Harold had moved into the Tavern almost immediately and every time he turned around there was a new item that he forced him to dip into the coffers to resolve. Taxes hadn't been paid on the Tavern in five years. He needed to pay those before he could get city ordinances to address the stress fractures in the foundation. However, days into the foundation fix, the furnace exploded in the basement and had to evacuate the building while he got a pumping crew to excavate the water. Water in the basement washed away old cement and exposed a five centuries old body. Luckily, neither his family nor his aunts had owned the property when the poor elf had expired, but that didn't mean the investigation didn't drag on for months and months. He and his wife had to find shelter outside of the tavern while that was going on and as yet another turn of "Harold's Luck," as his wife liked to call it, the investigators never told them they were clear to return. It was two months of inquiries to the Sapphire Guard because they admitted that the notice was sent to the Tavern, which Harold wasn't allowed to enter, instead of the Moonglae Inn, where he was currently forced to reside.

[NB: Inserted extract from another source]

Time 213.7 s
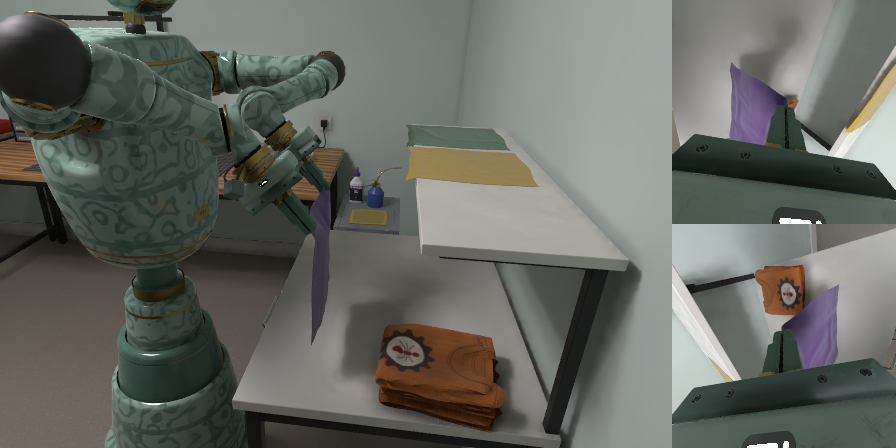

Upon arriving at the structure, they found that the two months of no movement had allowed a hefty number of rats and pigeons to move into the structure. Harold shelled out as much money as he could to get the extermination handled before his wife found out. That night, the engine of an airship had shuddered and ended up flying low before its crew could reengage it. Every building on the street had all its windows blown out, which was fine as the insurances of Illistim were equipped with handling such public and private issues as airship malfunctions causing damage to local property. The statute had been in place for almost a thousand years.
Except that Harold never received his insurance renewal. While he was arguing with the insurance agencies, his neighbors were getting their windows replaced or in the queue for repairs. Harold was not only last on the list but forced to pay higher demand prices and while he was waiting for windows, the spring weather was unkind. Harold was forced to repaint the walls of each room and repair much of the stucco.
One morning Harold was greeted by a neighbor who asked when he planned on cleaning his side of the alley between the tavern and his other elf's business. Harold, a bit haggard and tired, immediately left to do so before any calamity befell the task and discovered the bulk of his missing mail. Sodden and nearly illegible, the return notice and insurance vouchers were in the mix. As was the long-awaited inspection from the City Ordinances Office. Consumed with reading the lengthy list of repairs before he would be granted a liquor license, Harold tripped over the storm drain and broke his leg.
While laying in pain, on his back in the alley, Harold noticed that several of the drainage pipes connected to the somewhat decorative cornices of the Tavern were missing screws. He promptly forgot about it but remembered again four months later when the entire external drainage system fell off the building and damaged the neighbor's shop.
The misses was a bit displeased when he admitted to her that he forgot.
Harold spent the next two years working every odd job he could find in the Shining City, while also trying to keep an eye on the construction crews that he was pretty sure were fleecing him. He was fairly convinced that his wife was going to leave him after the string of calamities, but she seemed to be weathering things well. That is until the day of the floor varnishing.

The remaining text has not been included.